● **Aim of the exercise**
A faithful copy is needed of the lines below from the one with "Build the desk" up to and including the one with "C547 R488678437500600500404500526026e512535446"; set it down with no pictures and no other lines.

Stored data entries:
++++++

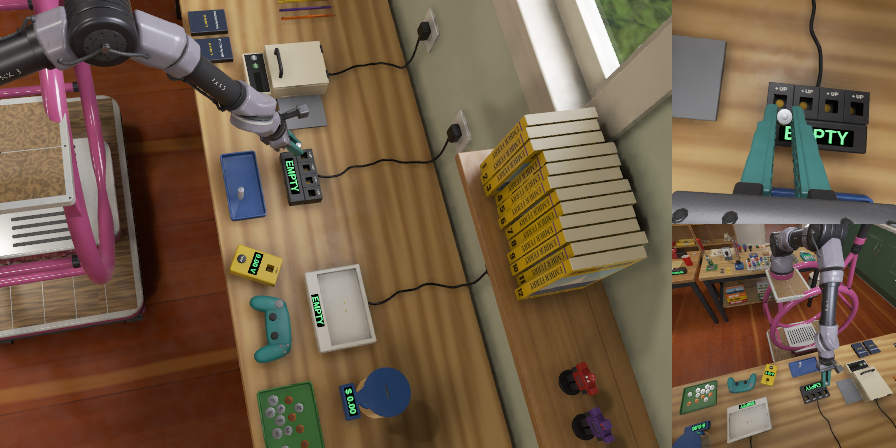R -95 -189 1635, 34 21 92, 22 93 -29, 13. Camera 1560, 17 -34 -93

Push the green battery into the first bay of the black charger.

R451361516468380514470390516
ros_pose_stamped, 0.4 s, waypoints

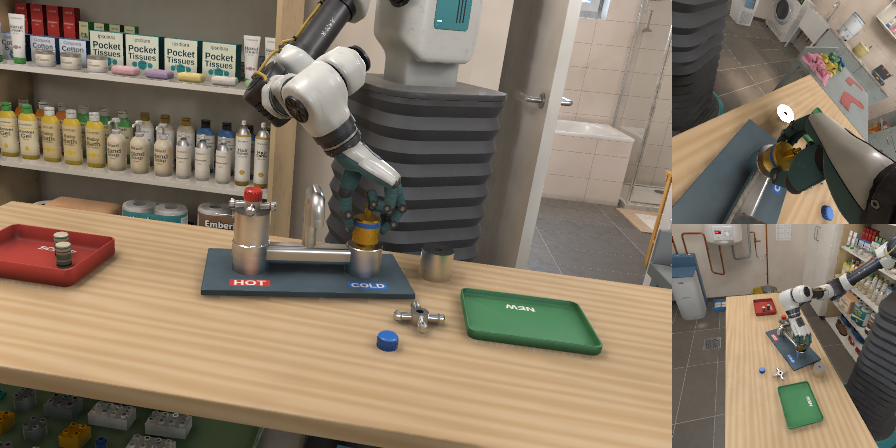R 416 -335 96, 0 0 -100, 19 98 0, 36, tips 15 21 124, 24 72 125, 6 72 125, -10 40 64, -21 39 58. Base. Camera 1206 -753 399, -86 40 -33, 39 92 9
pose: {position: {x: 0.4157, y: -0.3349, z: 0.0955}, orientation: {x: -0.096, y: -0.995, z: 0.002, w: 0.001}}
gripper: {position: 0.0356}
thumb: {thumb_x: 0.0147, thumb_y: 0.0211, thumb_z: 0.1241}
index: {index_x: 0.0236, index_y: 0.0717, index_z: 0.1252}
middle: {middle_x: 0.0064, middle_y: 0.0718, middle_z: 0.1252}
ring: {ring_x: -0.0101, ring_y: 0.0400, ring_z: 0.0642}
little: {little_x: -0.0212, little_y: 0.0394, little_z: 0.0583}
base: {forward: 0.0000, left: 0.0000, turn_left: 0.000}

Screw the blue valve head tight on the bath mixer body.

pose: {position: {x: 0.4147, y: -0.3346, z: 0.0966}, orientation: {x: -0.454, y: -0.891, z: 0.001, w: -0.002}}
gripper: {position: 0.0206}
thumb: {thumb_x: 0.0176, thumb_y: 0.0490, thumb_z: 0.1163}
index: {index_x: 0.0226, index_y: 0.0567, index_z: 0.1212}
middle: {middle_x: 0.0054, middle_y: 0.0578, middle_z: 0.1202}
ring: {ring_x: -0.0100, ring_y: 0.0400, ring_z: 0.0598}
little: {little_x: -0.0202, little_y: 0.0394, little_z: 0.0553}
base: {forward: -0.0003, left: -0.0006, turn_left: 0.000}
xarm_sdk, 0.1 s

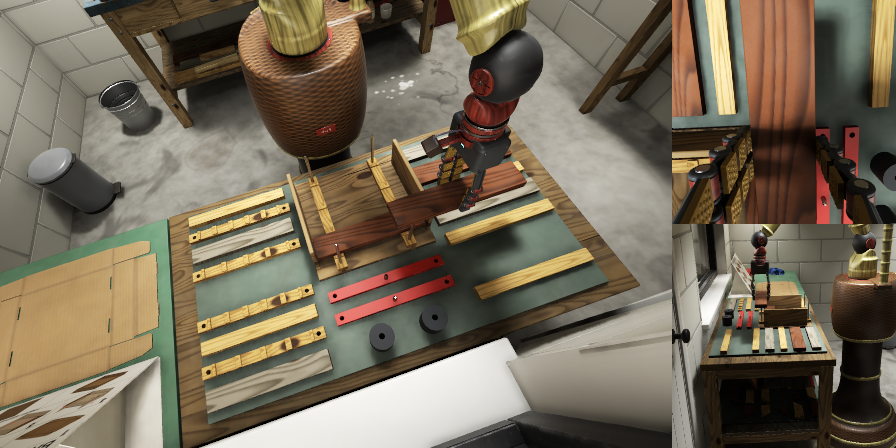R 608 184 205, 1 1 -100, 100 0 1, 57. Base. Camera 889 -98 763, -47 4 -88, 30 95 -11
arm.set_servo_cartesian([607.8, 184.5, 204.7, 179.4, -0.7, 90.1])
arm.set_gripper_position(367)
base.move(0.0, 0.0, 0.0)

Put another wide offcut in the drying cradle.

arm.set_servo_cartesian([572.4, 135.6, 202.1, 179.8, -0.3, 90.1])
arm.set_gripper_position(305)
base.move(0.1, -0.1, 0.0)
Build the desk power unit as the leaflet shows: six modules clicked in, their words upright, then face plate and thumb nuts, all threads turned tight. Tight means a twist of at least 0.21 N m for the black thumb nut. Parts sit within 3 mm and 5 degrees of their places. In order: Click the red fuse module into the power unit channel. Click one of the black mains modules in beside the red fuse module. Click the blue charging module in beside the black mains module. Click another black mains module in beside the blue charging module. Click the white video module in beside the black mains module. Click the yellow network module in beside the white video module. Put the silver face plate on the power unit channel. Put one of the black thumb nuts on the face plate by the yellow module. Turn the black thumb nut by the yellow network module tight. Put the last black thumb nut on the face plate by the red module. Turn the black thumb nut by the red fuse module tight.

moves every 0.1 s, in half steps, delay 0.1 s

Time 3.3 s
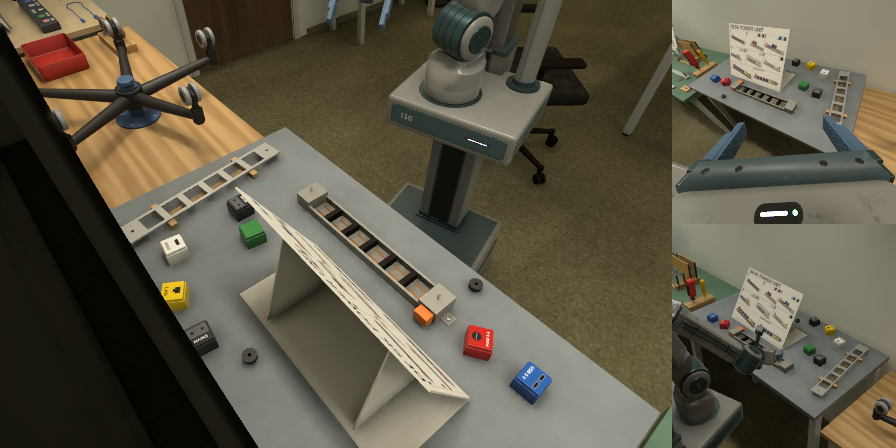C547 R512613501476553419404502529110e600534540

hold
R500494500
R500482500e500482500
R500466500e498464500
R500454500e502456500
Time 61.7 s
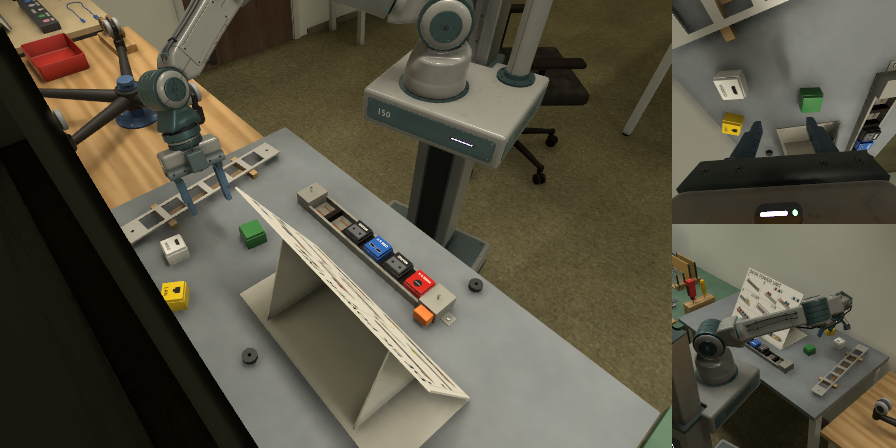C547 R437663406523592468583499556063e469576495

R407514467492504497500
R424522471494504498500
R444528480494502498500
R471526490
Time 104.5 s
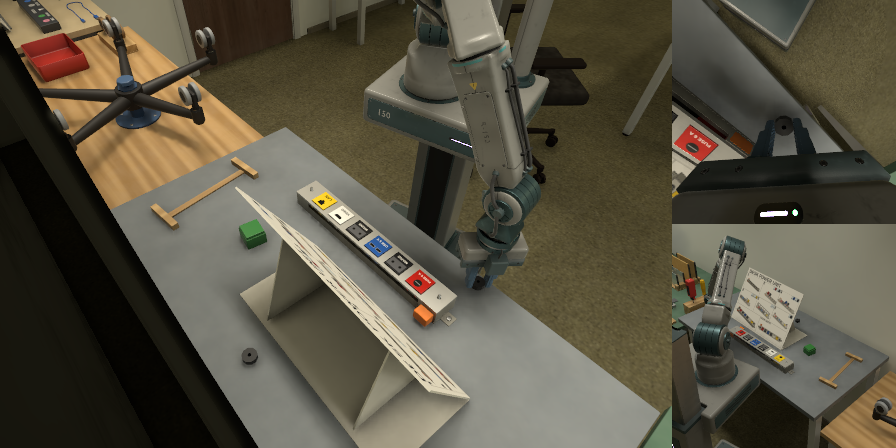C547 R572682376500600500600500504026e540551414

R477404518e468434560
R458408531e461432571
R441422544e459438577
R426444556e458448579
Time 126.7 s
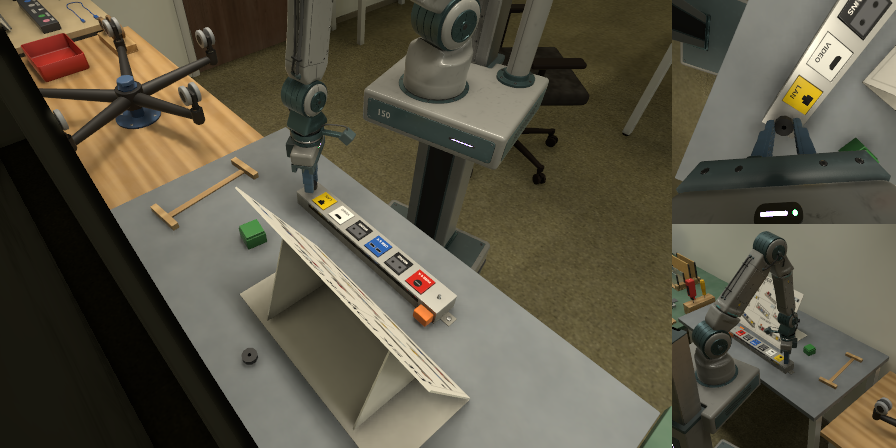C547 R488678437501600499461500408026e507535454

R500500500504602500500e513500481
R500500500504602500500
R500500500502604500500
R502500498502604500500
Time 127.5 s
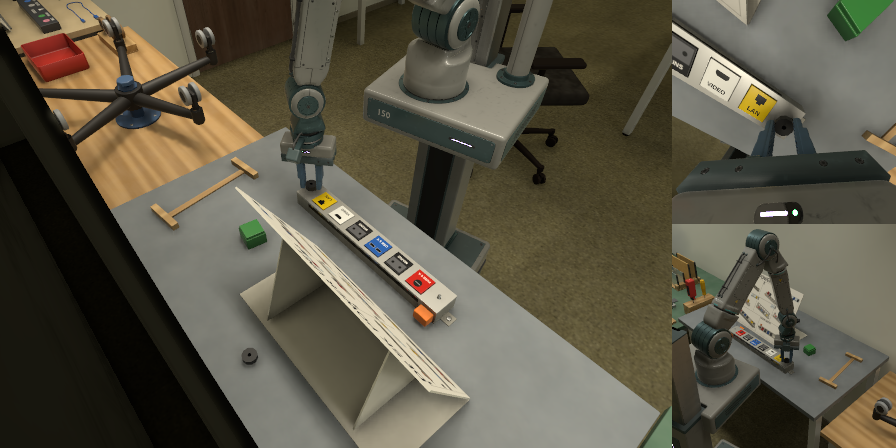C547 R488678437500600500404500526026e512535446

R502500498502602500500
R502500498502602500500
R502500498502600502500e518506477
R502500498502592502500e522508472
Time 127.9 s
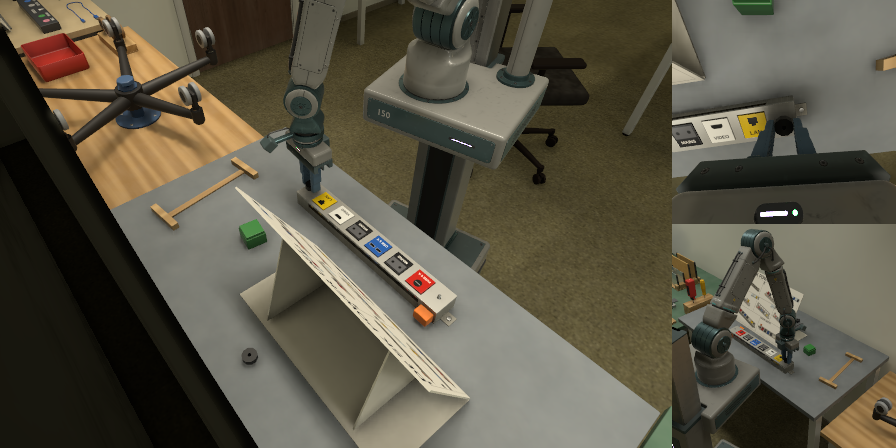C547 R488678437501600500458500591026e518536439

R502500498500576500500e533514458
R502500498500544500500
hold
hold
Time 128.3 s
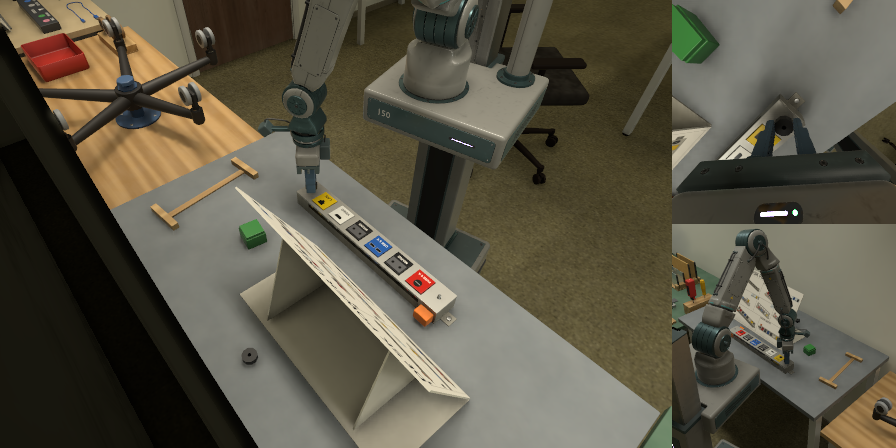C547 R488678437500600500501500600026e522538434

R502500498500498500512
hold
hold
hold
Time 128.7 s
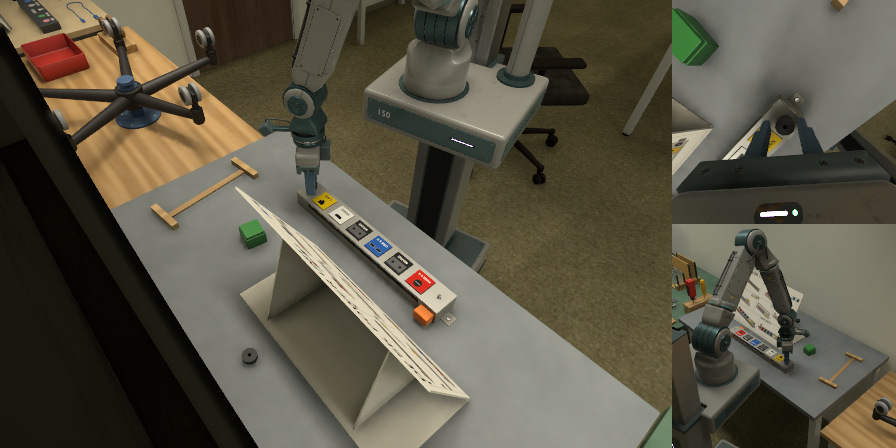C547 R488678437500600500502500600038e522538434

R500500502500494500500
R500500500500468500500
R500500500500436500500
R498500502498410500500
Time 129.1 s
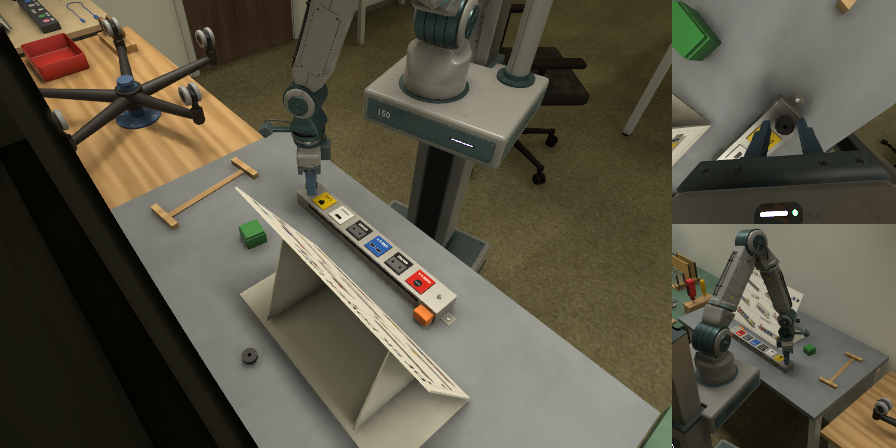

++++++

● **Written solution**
Build the desk power unit as the leaflet shows: six modules clicked in, their words upright, then face plate and thumb nuts, all threads turned tight. Tight means a twist of at least 0.21 N m for the black thumb nut. Parts sit within 3 mm and 5 degrees of their places. In order: Click the red fuse module into the power unit channel. Click one of the black mains modules in beside the red fuse module. Click the blue charging module in beside the black mains module. Click another black mains module in beside the blue charging module. Click the white video module in beside the black mains module. Click the yellow network module in beside the white video module. Put the silver face plate on the power unit channel. Put one of the black thumb nuts on the face plate by the yellow module. Turn the black thumb nut by the yellow network module tight. Put the last black thumb nut on the face plate by the red module. Turn the black thumb nut by the red fuse module tight.

moves every 0.1 s, in half steps, delay 0.1 s

Time 3.3 s
C547 R512613501476553419404502529110e600534540

hold
R500494500
R500482500e500482500
R500466500e498464500
R500454500e502456500
Time 61.7 s
C547 R437663406523592468583499556063e469576495

R407514467492504497500
R424522471494504498500
R444528480494502498500
R471526490
Time 104.5 s
C547 R572682376500600500600500504026e540551414

R477404518e468434560
R458408531e461432571
R441422544e459438577
R426444556e458448579
Time 126.7 s
C547 R488678437501600499461500408026e507535454

R500500500504602500500e513500481
R500500500504602500500
R500500500502604500500
R502500498502604500500
Time 127.5 s
C547 R488678437500600500404500526026e512535446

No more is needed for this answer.